Vet professionals. Always check the registration and background of the person and firm you plan to do business with. Ask if the person was convicted of a crime, has any disciplinary actions, arbitration awards or customer complaints. Confirm that he or she is registered with FINRA, the U.S. Securities and Exchange Commission, or a state securities regulator; and ask for how long and in what capacity. Ask how the person gets paid: Does he get a commission on products that you buy or sell? Does he get a percentage of assets under management? Does he charge a flat fee? Then tap these resources:



  • Broker Check: Look up the professional background of securities brokers and investment advisers as well as their firms.


Seek a fiduciary. Investment advisers who vow to act in a client’s best interest is a fiduciary. Investment brokers who aren’t fiduciaries are held to a lesser so-called suitability standard. That means anything they sell only has to be suitable, not necessarily ideal or in one’s best interest. Under the suitability requirement, a broker can sell a product that nets him a big commission, as long as it’s suitable for the client, even if a competing product would cost the client less.

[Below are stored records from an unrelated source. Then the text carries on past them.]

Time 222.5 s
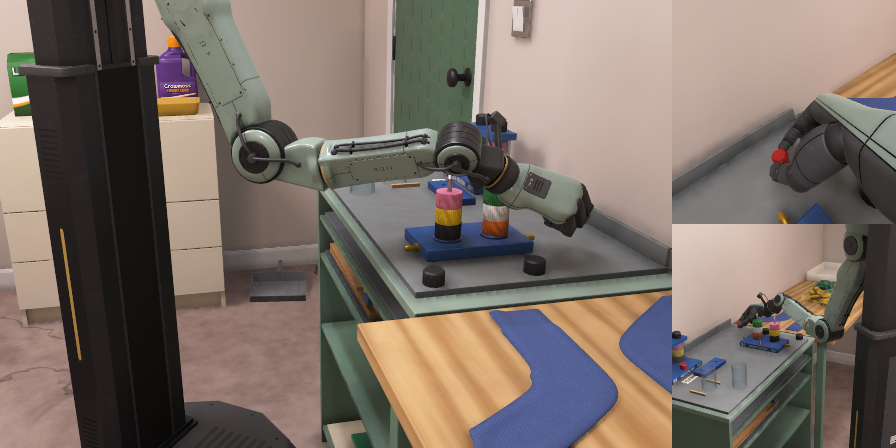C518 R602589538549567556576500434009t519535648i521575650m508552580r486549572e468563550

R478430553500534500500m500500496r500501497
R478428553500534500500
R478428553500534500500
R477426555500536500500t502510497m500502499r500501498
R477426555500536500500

Put a power of attorney (POA) in place. A power of attorney is a legal document that authorizes a person you choose to make financial, health, and legal decisions on your behalf if you become mentally incapacitated. First, talk with family members about your financial goals early on, before issues such as cognitive impairment take hold. Then select two adults you trust to act in your best interest, such as your daughter and son, to be your POA agents, says Marti DeLiema, a research assistant at the Stanford Center on Longevity, and an expert on elder financial exploitation. It’s probably not a good idea to appoint your daughter and son-in-law, or your son and his wife, to avoid potential conflicts of interest, she says. Make sure to give those POA documents to your financial adviser, or ask the firm if it has a specific POA form it wants you to sign to establish its validity.

“People don’t want to talk about money. It’s even more difficult than talking about sex,” DeLiema says. “But these conversations are necessary.”